The things you need to consider is that she is done with you (and I am truly sorry that it turned out this way)

 

Those words that she has written will mess your mind up pretty bad maybe even cause you to consider ending your own life. But let me tell you that almost ALL the girls use somewhat similiar lines to what she sent to you. You are taking those words extremely seriously. Due to this, you will not be able to eat, you will not be able to sleep, it will affect your job/school work and pretty much its going to destroy you mentally. You will not be the same with people and you will start to push people away.

 

But in order to win in this situation you need to be able to see beyond what your mind is allowing you to see. That message she sent you is laughable. It is completely useless and it should NOT have any power over you. It is easy to say all these things but difficult to set into practice. But I know the outcomes of these situations and it could be terrible for you if you do not slowly cut yourself away from this girl.

 

You can say to her something like " I do agree with you that we should be friends. And I am sorry with all that you are going through this time.
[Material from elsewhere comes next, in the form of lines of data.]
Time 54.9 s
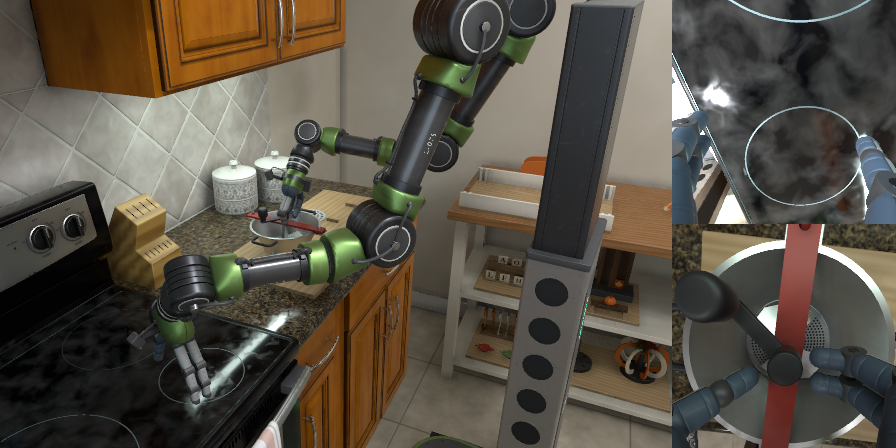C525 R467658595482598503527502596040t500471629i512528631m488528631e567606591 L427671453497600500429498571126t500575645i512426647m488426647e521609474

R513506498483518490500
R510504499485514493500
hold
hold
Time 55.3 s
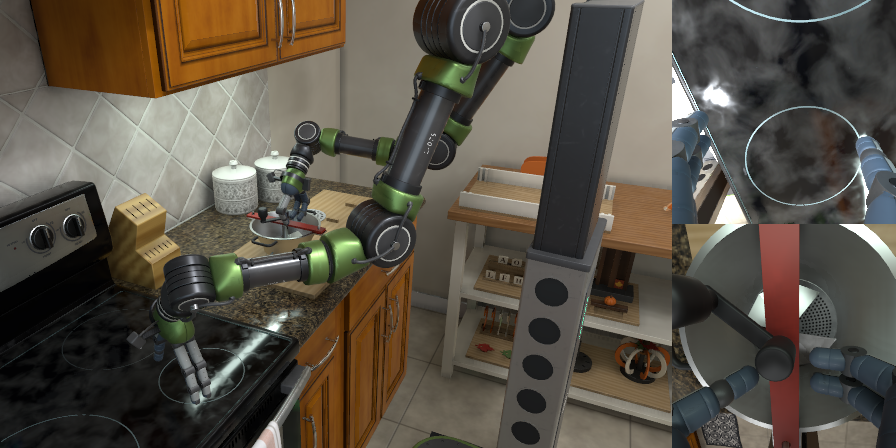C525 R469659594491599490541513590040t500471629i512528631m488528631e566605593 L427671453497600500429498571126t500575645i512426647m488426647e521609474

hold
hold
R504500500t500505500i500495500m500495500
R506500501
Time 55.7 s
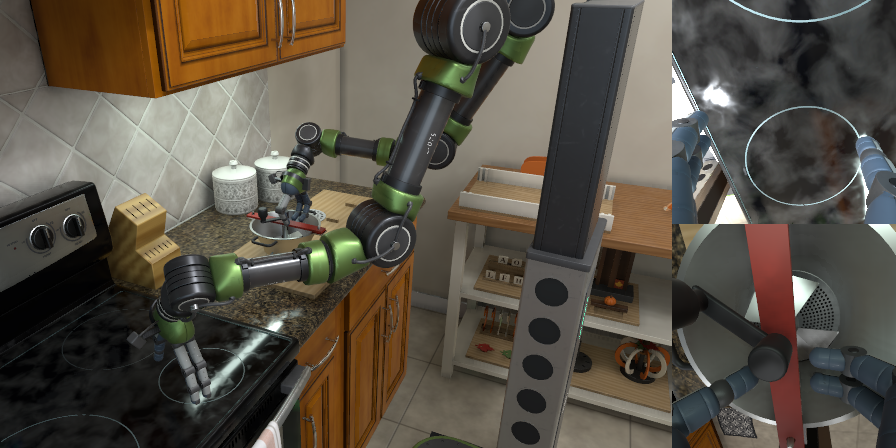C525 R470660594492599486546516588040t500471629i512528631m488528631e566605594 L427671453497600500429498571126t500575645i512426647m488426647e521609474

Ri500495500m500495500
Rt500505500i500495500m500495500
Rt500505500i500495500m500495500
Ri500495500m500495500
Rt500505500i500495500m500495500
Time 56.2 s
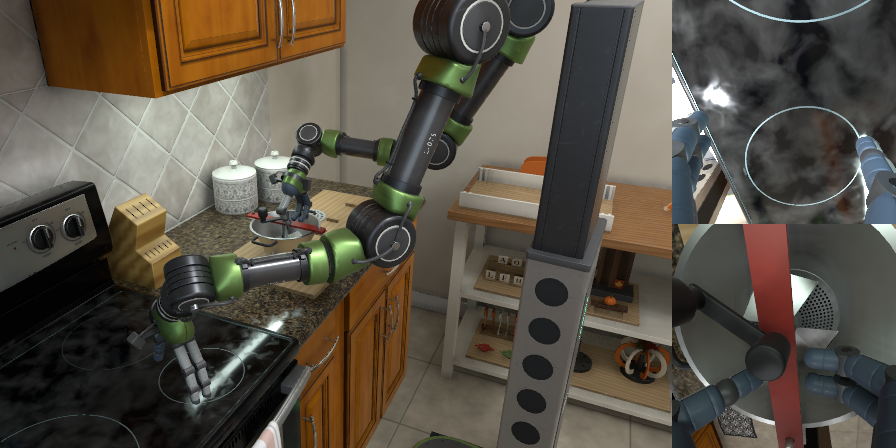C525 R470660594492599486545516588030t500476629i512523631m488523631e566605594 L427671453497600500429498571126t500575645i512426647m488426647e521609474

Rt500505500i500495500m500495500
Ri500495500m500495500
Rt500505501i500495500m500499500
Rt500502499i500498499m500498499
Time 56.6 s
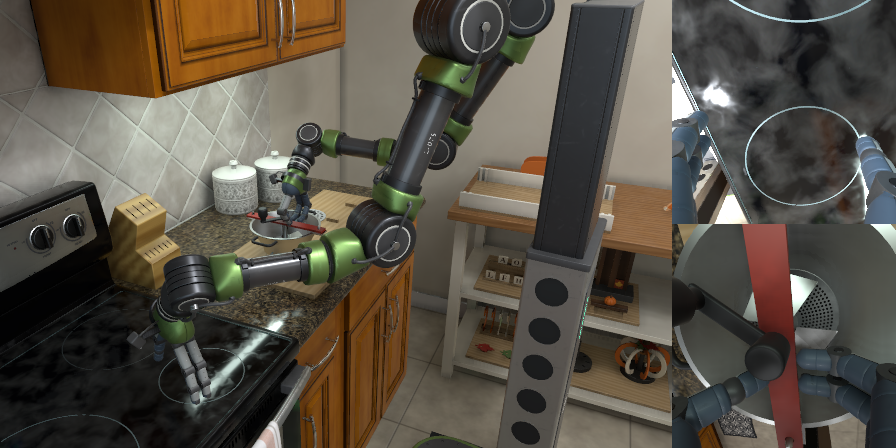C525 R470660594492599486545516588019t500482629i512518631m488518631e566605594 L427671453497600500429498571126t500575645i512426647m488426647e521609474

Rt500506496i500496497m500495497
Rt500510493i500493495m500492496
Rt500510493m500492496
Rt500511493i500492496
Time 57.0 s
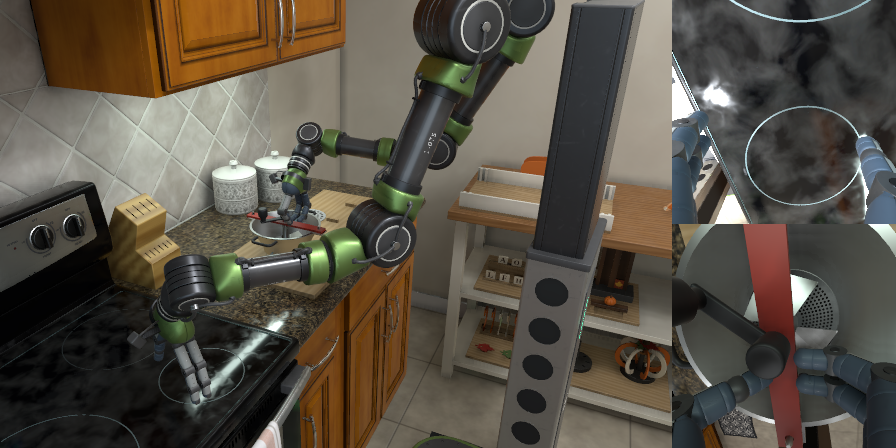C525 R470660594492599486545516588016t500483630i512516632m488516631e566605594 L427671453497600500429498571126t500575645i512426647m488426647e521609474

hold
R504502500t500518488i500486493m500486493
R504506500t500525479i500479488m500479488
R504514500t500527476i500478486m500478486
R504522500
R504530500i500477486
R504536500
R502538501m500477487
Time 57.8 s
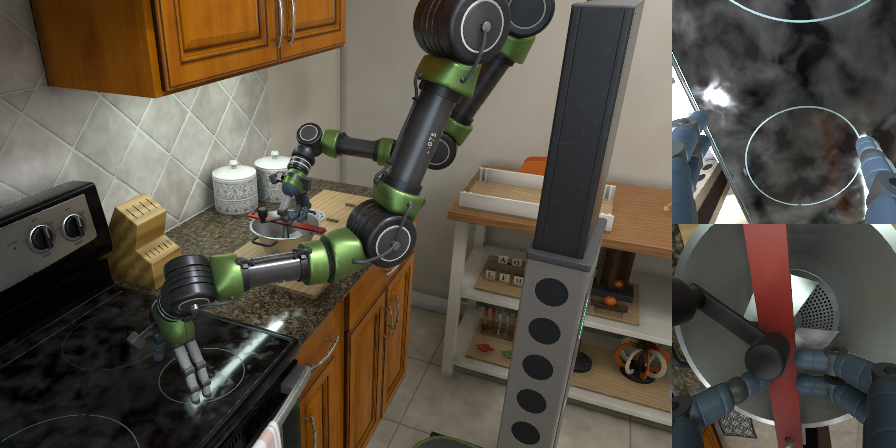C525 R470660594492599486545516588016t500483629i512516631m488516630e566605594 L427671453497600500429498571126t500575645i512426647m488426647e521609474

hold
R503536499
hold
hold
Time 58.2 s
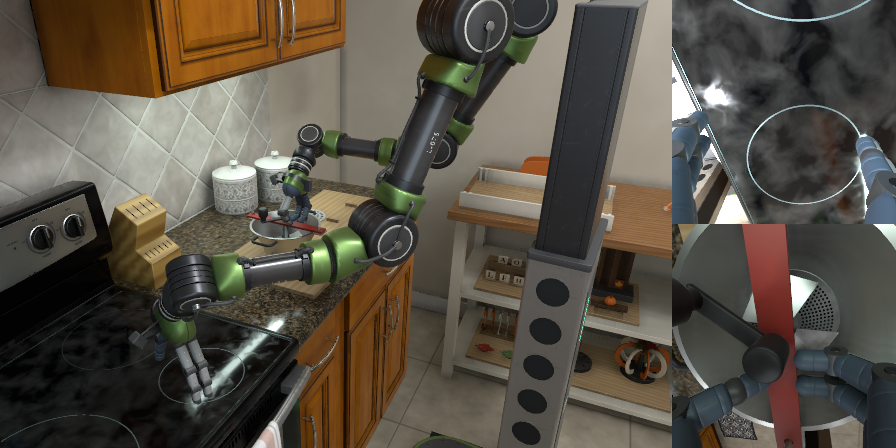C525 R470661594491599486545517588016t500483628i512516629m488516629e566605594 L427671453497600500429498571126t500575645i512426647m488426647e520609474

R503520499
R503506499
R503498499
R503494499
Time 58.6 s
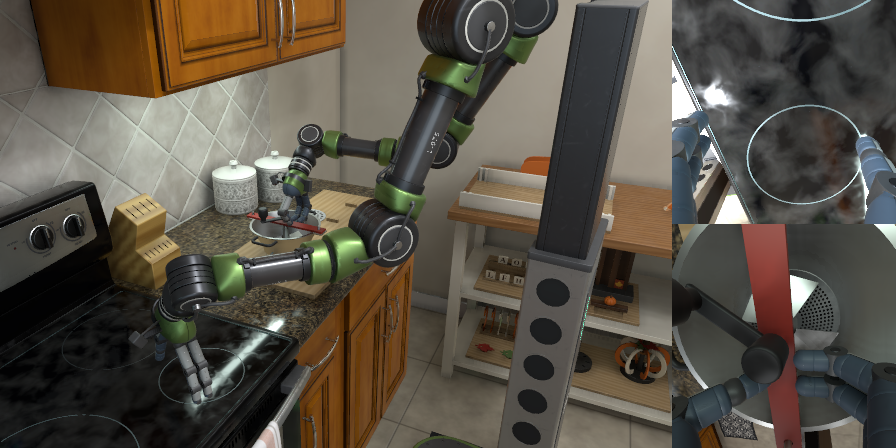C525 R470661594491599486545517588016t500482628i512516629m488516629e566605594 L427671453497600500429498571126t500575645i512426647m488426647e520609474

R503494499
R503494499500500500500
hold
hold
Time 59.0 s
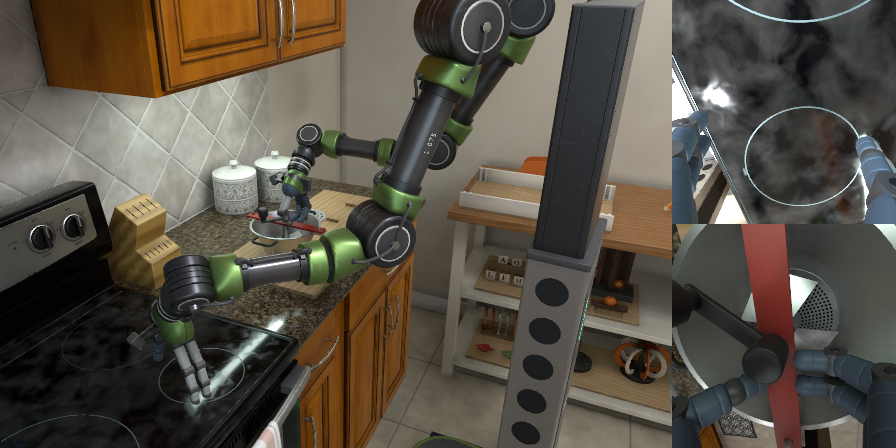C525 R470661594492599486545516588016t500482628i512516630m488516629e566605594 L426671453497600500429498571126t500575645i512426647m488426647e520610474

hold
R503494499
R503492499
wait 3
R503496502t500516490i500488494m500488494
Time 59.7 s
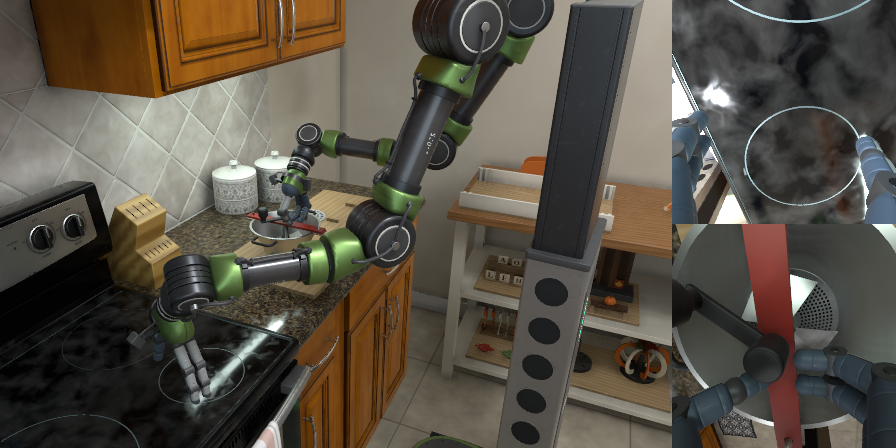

I also had some of the best days of my life with you. Wish you all the best in your life"

 

Now be a man, and start to pursue something with some other girl. If you could get this girl, you can get another. Do not try to see what she is doing or who she is going out with. Please continue to eat/sleep and live your life properly. This girl has made up her mind. Do not ruin your mental health and life on the decision of this girl who you spent some good days with. The reality of life is quite different to what we perceive it to be when we are growing up. This isn't Cinderella or beauty and the beast or some other disney love story. So please do not sit down in some corner and cry like a prince who has lost his princess. Men do all those things because our minds are too connected to all those fairy tales and less with reality.